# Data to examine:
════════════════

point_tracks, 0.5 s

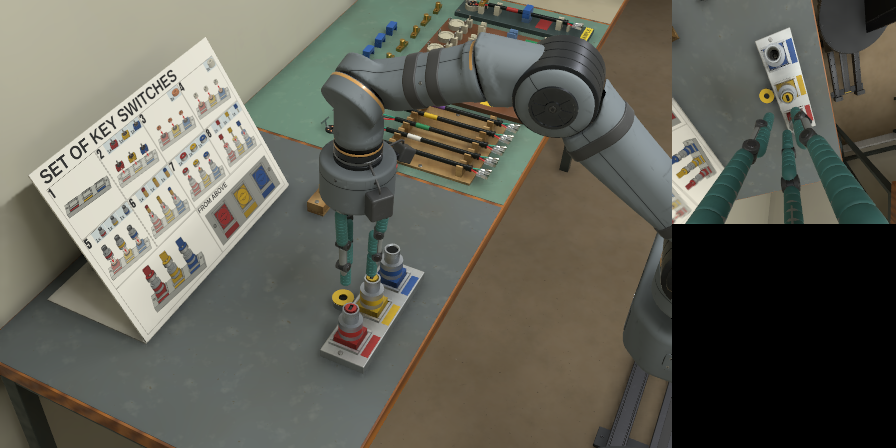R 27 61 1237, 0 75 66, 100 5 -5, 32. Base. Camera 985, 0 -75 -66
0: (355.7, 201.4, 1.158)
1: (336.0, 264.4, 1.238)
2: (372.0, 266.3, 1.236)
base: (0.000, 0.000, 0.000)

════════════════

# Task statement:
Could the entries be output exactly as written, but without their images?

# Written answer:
point_tracks, 0.5 s

R 27 61 1237, 0 75 66, 100 5 -5, 32. Base. Camera 985, 0 -75 -66
0: (355.7, 201.4, 1.158)
1: (336.0, 264.4, 1.238)
2: (372.0, 266.3, 1.236)
base: (0.000, 0.000, 0.000)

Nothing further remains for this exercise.